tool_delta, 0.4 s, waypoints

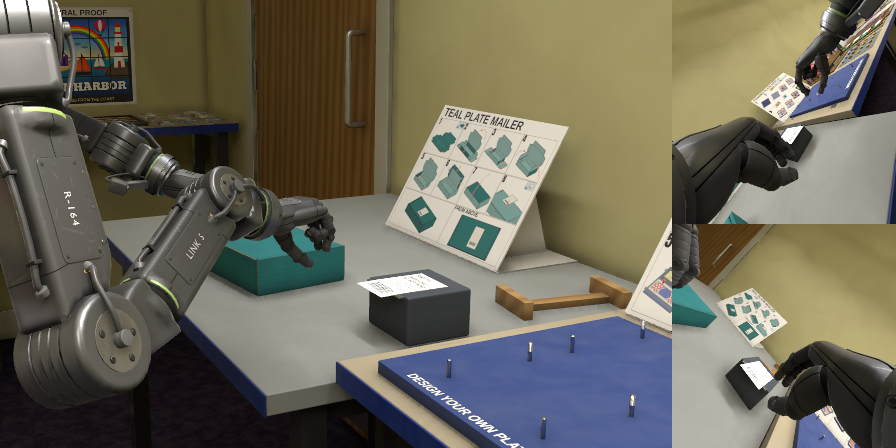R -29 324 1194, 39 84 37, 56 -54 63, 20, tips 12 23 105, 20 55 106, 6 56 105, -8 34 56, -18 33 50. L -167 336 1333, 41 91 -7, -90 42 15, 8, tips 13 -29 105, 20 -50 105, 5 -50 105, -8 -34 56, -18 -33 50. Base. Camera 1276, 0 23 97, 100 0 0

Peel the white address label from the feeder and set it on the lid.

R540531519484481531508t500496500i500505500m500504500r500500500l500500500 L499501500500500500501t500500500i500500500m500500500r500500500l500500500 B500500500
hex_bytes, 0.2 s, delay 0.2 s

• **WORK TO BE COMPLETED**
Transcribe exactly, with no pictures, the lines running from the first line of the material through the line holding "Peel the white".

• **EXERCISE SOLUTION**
tool_delta, 0.4 s, waypoints

R -29 324 1194, 39 84 37, 56 -54 63, 20, tips 12 23 105, 20 55 106, 6 56 105, -8 34 56, -18 33 50. L -167 336 1333, 41 91 -7, -90 42 15, 8, tips 13 -29 105, 20 -50 105, 5 -50 105, -8 -34 56, -18 -33 50. Base. Camera 1276, 0 23 97, 100 0 0

Peel the white address label from the feeder and set it on the lid.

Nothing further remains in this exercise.